In quegli anni, i “teologi della liberazione” si recavano in pellegrinaggio in Unione Sovietica per venerare la mummia di “san” Lenin, esposta per volontà di Stalin nel mausoleo della Piazza Rossa. Nel 1987, descrivendo la lunga fila che attendeva per vedere «il corpo imbalsamato del grande rivoluzionario», padre Clodovis Boff lo definiva «un atto di vera devozione, di autentica venerazione, che un teologo non ha difficoltà a spiegare». Dopo aver contemplato la mummia, «tutti nella processione, con gli occhi fissi sull’eroe, si sentono obbligati ad avanzare con la testa voltata indietro per non perdere nemmeno una goccia di quell’istante di grazia» (Fede e perestroika. Teologi della liberazione in Urss, Cittadella, 1988, p. 39).

Dopo l’auto-dissoluzione dell’Unione Sovietica, il mito di Lenin si è oscurato e le migliaia di statue del fondatore dell’Urss sono state demolite in tutto lo spazio post-sovietico. In Ucraina il fenomeno ha assunto contorni talmente grandi da essere indicato con il termine Leninopad, forse il maggior movimento d’iconoclastia politica del Novecento. Antonella Salomoni, storica dell’Università di Bologna, ha raccontato l’ascesa e il declino del culto di Lenin attraverso la storia del suo corpo e delle sue immagini (Lenin a pezzi. Distruggere e trasformare il passato, Il Mulino, 2024).

Il nuovo zar, Vladimir Putin, considera Stalin, e non Lenin il suo campione, ma non ha espulso Vladimir Ul′janov dal Pantheon russo. La mummia imbalsamata di Lenin continua ad essere mèta di pellegrinaggio nel cuore della piazza Rossa, mentre un museo storico di Stato è dedicato al fondatore dell’Urss a 35 chilometri da Mosca. Che cosa si sarebbe detto se, dopo il 1945, fosse stato riservato uno spazio pubblico a Mussolini o a Hitler nel centro di Roma o di Berlino?
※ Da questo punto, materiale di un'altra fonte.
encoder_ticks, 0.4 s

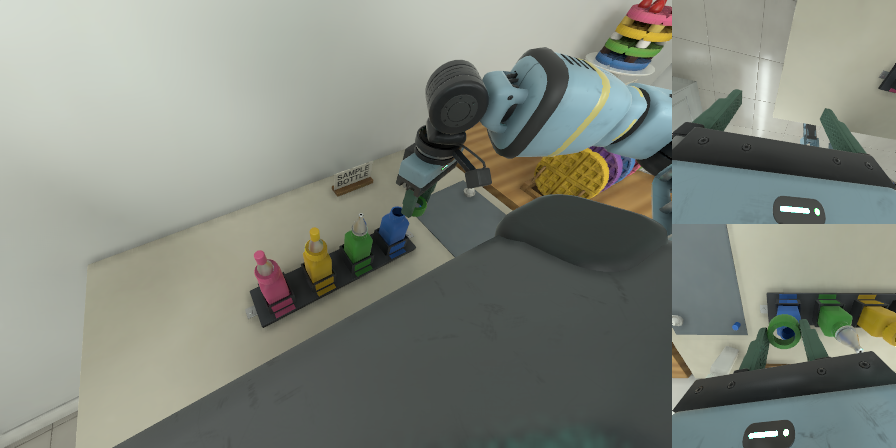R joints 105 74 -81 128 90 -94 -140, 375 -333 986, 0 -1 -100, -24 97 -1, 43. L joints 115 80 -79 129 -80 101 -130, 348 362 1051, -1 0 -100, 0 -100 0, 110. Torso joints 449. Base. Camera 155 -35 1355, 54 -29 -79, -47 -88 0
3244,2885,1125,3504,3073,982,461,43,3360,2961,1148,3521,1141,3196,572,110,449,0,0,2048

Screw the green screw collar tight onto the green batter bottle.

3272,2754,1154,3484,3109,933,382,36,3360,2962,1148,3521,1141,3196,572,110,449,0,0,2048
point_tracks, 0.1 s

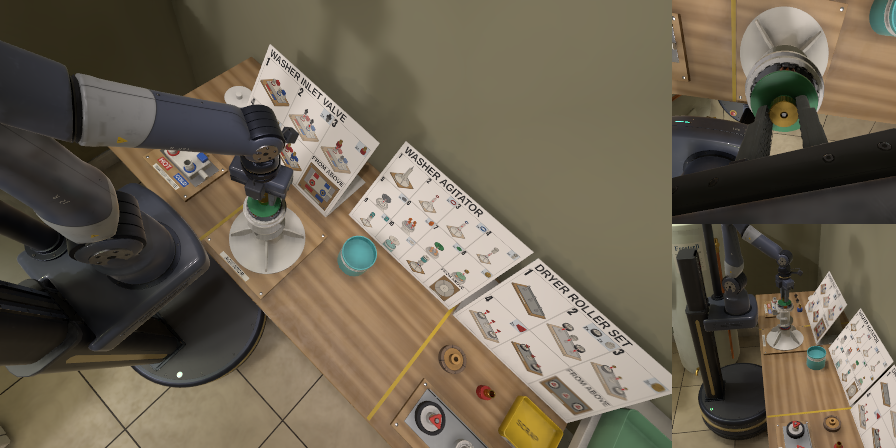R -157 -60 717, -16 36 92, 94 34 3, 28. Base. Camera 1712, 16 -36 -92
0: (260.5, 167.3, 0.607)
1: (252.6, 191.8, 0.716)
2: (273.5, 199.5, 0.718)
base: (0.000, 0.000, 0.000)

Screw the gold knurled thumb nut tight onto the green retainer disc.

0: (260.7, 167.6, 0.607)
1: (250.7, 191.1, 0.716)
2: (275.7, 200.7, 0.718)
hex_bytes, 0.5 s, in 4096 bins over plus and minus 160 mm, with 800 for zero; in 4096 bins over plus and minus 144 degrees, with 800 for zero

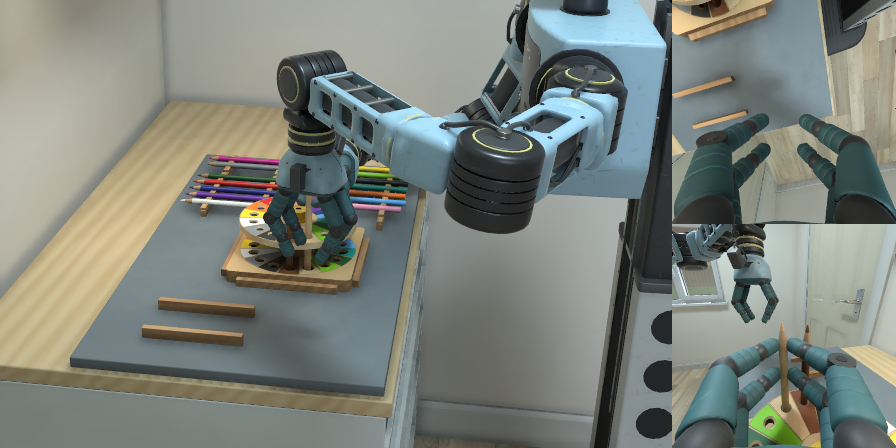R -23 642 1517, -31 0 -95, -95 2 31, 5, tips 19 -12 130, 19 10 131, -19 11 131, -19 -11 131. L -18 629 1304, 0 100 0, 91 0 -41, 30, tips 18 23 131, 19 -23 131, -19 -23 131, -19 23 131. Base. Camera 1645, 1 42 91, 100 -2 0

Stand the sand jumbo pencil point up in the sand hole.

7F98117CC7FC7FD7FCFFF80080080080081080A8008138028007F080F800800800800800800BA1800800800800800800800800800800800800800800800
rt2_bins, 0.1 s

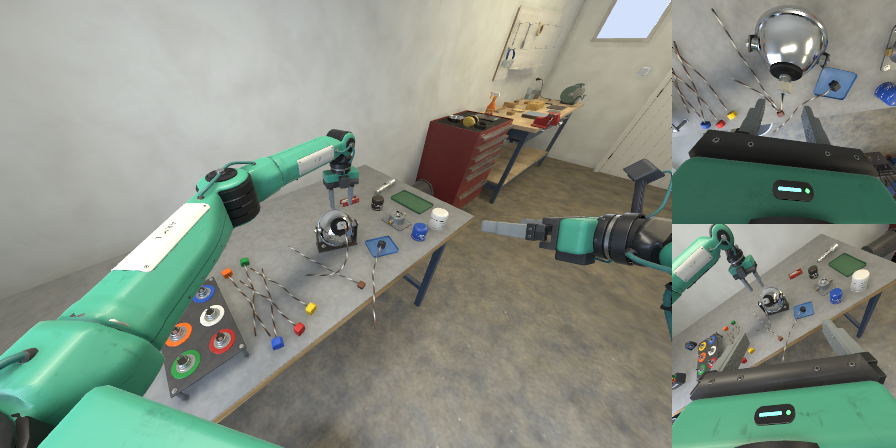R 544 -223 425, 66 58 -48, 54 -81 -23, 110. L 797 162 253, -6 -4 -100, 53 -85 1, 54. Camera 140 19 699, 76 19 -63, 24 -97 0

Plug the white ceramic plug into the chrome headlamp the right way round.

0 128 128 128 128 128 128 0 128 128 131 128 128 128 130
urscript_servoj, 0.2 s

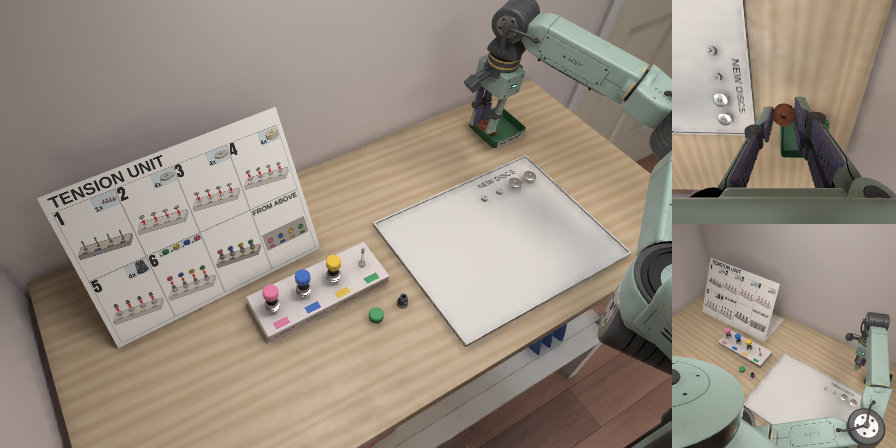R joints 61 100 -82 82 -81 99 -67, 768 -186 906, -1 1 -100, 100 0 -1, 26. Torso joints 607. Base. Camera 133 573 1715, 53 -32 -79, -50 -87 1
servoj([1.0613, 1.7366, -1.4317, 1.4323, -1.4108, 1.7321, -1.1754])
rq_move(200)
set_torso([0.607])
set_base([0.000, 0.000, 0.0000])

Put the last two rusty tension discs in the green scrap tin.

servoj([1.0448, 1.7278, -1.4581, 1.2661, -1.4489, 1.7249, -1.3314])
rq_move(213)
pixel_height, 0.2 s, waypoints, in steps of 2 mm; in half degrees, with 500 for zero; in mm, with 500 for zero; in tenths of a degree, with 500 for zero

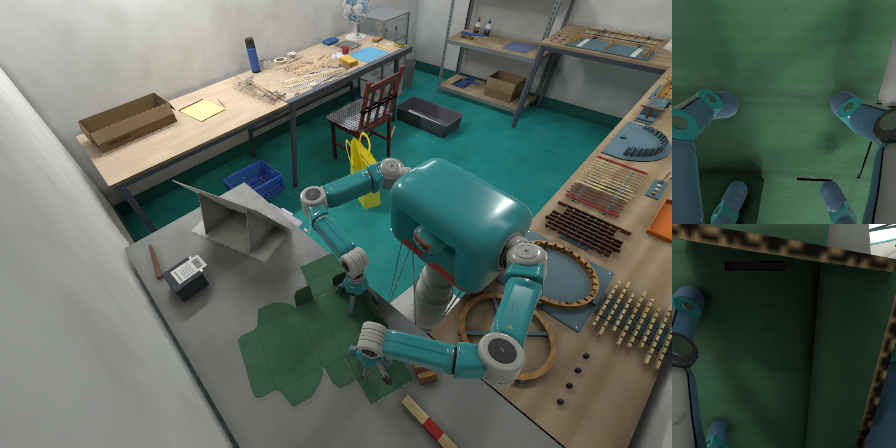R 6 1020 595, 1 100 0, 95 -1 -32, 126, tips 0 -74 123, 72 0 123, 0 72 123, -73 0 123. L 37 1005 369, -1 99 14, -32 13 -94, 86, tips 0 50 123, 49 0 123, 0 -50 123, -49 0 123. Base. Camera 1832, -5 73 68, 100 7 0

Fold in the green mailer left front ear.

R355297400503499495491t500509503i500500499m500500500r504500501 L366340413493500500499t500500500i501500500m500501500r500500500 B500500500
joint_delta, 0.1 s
Ma oggi l’anticomunismo si è dissolto e gli stessi critici di Putin, in Occidente, lo definiscono “fascista” e non “comunista”. Il comunismo continua così a diffondere i suoi errori nel mondo, mentre il 18 marzo 2024 il fantasma di Lenin ha accompagnato il discorso di Putin sulla piazza Rossa, per festeggiare la rielezione.  Vladimir Lenin, sul letto di morte, dichiarò a Viktor Bede, un ex-prete ungherese, suo collega giornalista a Parigi: «Tu sai che la mia malattia mi porterà presto alla morte e mi sento abbandonato nell’oceano di sangue di infinite vittime. Per salvare la nostra Russia ciò è stato necessario, ma è troppo tardi per cambiare ora: avremmo bisogno di dieci Francesco d’Assisi» (“L’Osservatore romano”, 23 agosto 1924). Le parole di Lenin, forse le uniche giuste da lui mai pronunciate, conservano la loro tragica attualità nell’era di Putin.